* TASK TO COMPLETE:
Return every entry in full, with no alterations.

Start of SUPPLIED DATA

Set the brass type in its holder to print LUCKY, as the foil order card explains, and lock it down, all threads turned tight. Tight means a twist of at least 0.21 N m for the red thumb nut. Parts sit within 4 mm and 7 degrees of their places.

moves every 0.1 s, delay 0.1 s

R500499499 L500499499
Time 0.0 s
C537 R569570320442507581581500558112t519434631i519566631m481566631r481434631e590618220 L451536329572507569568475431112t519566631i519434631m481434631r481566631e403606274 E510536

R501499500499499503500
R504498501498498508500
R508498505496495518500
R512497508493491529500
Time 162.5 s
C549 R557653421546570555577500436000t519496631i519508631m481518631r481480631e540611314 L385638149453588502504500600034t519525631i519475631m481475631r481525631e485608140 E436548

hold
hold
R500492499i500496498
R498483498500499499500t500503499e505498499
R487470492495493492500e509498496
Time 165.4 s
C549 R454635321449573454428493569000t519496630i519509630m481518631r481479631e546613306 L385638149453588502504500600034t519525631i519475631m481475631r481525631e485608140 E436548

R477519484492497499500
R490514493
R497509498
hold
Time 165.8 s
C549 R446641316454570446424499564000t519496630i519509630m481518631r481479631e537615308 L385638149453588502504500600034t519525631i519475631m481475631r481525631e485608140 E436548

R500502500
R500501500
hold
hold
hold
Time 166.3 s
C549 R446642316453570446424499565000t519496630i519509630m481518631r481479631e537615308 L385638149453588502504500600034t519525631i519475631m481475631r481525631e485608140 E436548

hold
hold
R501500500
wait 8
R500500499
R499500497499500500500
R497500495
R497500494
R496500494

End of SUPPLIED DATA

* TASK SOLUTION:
Set the brass type in its holder to print LUCKY, as the foil order card explains, and lock it down, all threads turned tight. Tight means a twist of at least 0.21 N m for the red thumb nut. Parts sit within 4 mm and 7 degrees of their places.

moves every 0.1 s, delay 0.1 s

R500499499 L500499499
Time 0.0 s
C537 R569570320442507581581500558112t519434631i519566631m481566631r481434631e590618220 L451536329572507569568475431112t519566631i519434631m481434631r481566631e403606274 E510536

R501499500499499503500
R504498501498498508500
R508498505496495518500
R512497508493491529500
Time 162.5 s
C549 R557653421546570555577500436000t519496631i519508631m481518631r481480631e540611314 L385638149453588502504500600034t519525631i519475631m481475631r481525631e485608140 E436548

hold
hold
R500492499i500496498
R498483498500499499500t500503499e505498499
R487470492495493492500e509498496
Time 165.4 s
C549 R454635321449573454428493569000t519496630i519509630m481518631r481479631e546613306 L385638149453588502504500600034t519525631i519475631m481475631r481525631e485608140 E436548

R477519484492497499500
R490514493
R497509498
hold
Time 165.8 s
C549 R446641316454570446424499564000t519496630i519509630m481518631r481479631e537615308 L385638149453588502504500600034t519525631i519475631m481475631r481525631e485608140 E436548

R500502500
R500501500
hold
hold
hold
Time 166.3 s
C549 R446642316453570446424499565000t519496630i519509630m481518631r481479631e537615308 L385638149453588502504500600034t519525631i519475631m481475631r481525631e485608140 E436548

hold
hold
R501500500
wait 8
R500500499
R499500497499500500500
R497500495
R497500494
R496500494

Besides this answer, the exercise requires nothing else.